Now (assuming your read is 100% accurate), if it was equally likely that villain is holding AK as he is to be holding AA, then felting this would be basically 0EV, since you're a huge dog vs half his range and a huge favorite vs the other half.

But there are more combinations of AK than there are AA, so he's more likely to be holding AK then he is AA, so felting this becomes +EV.

...am I on the right track here? How many more combinations of AK are there than paired hands?

The implications of this then are that you have to weigh the likelihood of unpaired cards in villain's range higher than you do paired cards, right? but how much more?

[Ghaleon]

There are 16 ways to make AK and 6 ways to make AA.

So I would say, weigh the unpaired hands 2.67 times more

[PapalRage]

but with the A on the flop, there are only 3 combos of AA left and 12 combos of AK left. so if your read is accurate, he will have AK 4 outta 5 times.

[d0zer]

but with the A on the flop, there are only 3 combos of AA left and 12 combos of AK left. so if your read is accurate, he will have AK 4 outta 5 times.

Oh interestings...that throws a bit of a wrench in things.

So on a AKx board there's 9 AK combos left, and 3+3 = 6 combos of AA and KK.

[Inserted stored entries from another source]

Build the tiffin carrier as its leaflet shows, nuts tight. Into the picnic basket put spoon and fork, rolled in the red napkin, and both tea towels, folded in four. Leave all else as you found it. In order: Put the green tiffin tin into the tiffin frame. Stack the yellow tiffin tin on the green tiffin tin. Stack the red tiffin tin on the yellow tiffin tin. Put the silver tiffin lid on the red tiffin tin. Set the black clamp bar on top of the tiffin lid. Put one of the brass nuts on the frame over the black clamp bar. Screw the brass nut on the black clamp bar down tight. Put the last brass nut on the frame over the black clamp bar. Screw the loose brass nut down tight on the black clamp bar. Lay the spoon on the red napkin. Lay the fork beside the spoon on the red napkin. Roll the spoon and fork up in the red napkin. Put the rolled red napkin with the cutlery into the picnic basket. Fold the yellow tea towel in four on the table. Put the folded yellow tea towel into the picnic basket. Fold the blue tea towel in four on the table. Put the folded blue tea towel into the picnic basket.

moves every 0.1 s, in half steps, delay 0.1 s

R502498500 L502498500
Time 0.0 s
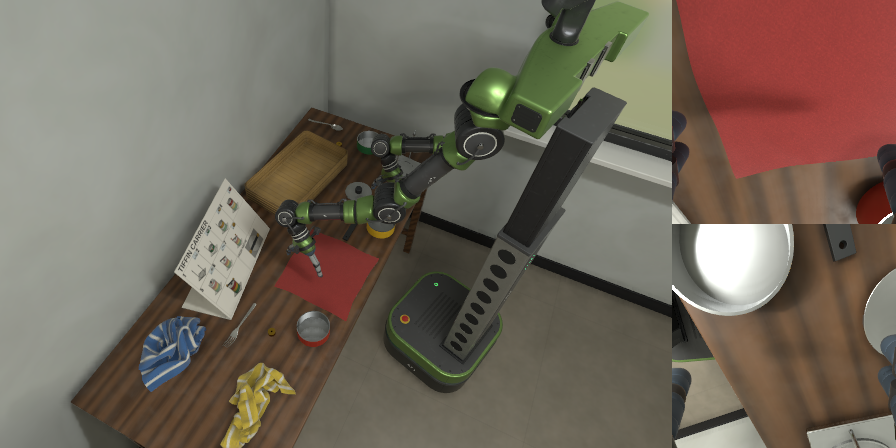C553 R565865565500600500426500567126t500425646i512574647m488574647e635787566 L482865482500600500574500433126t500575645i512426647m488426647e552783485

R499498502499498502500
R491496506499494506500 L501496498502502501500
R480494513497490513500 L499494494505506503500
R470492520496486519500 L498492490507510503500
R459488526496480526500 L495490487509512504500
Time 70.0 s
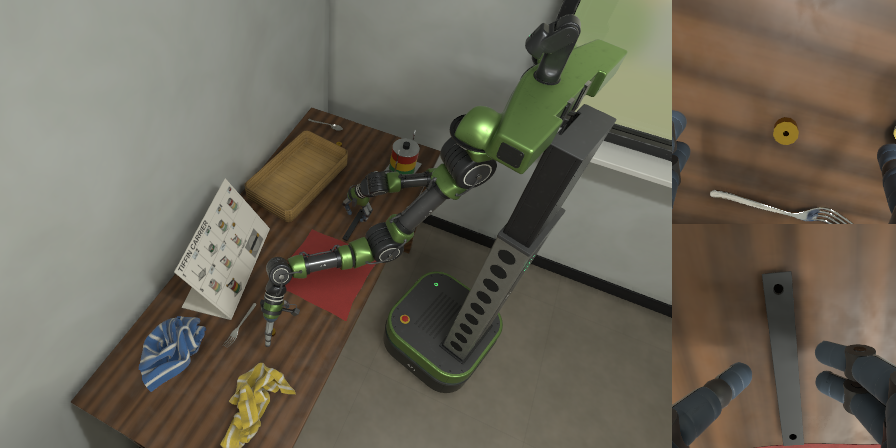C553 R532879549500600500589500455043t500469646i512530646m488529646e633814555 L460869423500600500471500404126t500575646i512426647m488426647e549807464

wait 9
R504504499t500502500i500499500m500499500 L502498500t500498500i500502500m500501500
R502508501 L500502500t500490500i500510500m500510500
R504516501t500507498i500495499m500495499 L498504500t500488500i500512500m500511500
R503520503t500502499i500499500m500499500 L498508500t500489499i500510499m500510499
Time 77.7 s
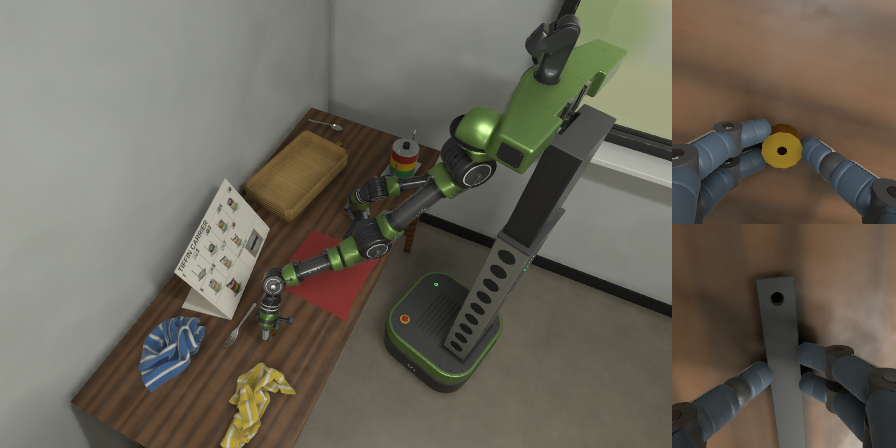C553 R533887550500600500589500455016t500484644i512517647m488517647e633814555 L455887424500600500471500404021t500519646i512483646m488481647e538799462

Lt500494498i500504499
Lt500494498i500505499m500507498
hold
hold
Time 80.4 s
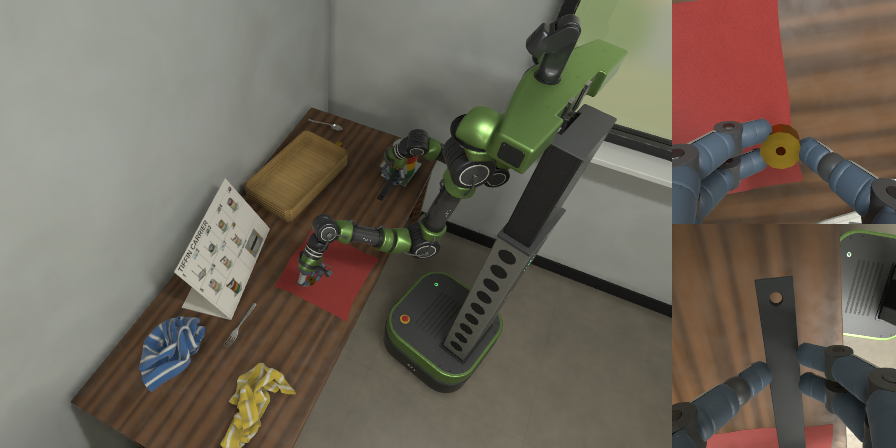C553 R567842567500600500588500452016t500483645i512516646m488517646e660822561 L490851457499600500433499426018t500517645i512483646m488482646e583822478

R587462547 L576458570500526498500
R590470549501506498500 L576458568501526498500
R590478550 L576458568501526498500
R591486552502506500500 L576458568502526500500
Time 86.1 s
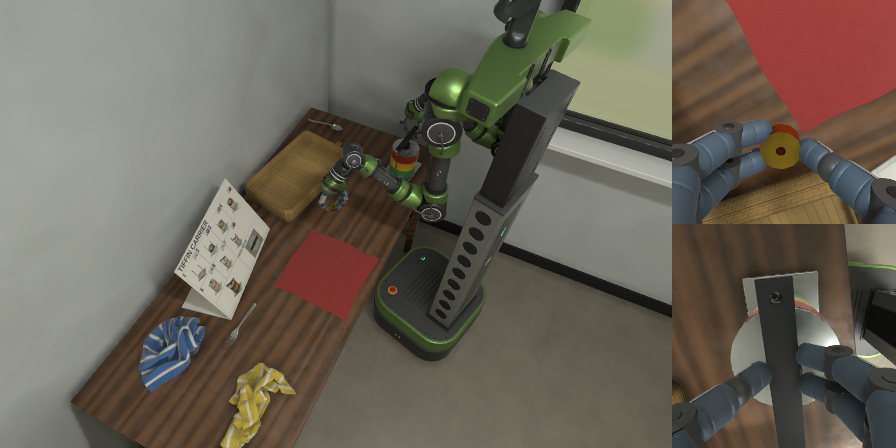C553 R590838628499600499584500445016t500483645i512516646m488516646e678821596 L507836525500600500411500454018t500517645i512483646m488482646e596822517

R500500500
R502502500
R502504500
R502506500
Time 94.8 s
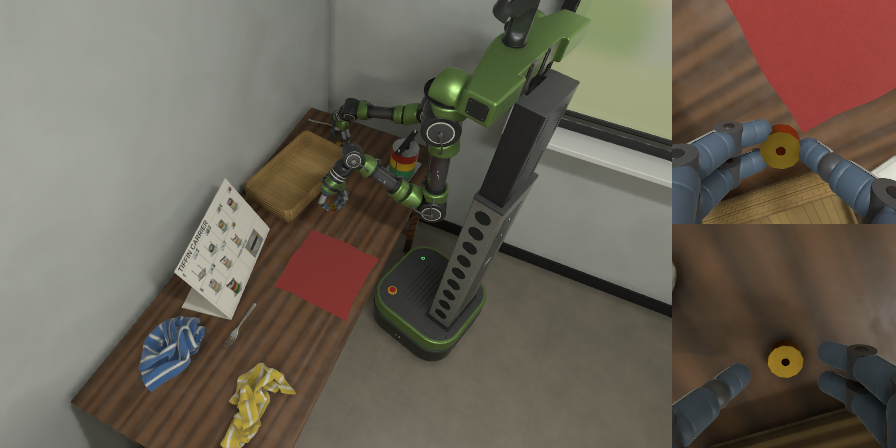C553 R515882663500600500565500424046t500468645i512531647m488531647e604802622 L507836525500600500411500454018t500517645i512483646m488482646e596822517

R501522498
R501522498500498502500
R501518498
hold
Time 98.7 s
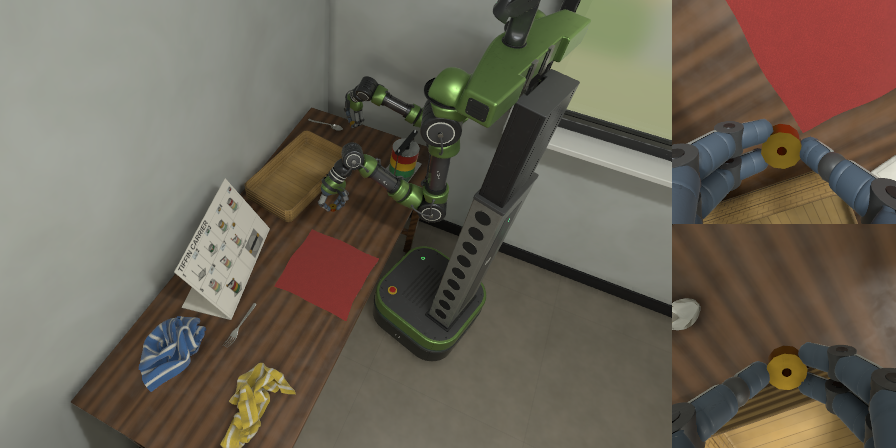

And on a Kxx board there's 12 AK, 3 KK & 6 AA.

This is great info for when your 'inner nit' starts assuming 'set'.

[Evansgambit]

I don't like to think in terms of percentage being dealt preflop as this is at times not realisitc.

While you can mathematically be dealt 6 different and unique AA. You find that in the actual game, there are only two AA hands at best, using all the aces . For example, when a person has the ace of hearts, another person can not have that ace of hearts.

You have 33 on a flop of 37A, and assuming you think the villian has either AA or AX (X=King, Queen, Jack). There is only one hand your afraid of and that's AA - the only combination of AA using what ever remaining aces in the deck you like.

But with a flop of 37A, he could have AX in three different ways, using any of the remaing three aces.

So, assuming you know your player. You just have to weigh it up and call. You lose to one hand AA, but beat the remaining three hands AX.

Although he's more likely to be dealt AK than AA, but according to your question, given the cirumstances that it is equally likely for the villian to hold AA as AK, equally likely as in 50% AK and 50% AA. Then it becomes a coin flip on your part.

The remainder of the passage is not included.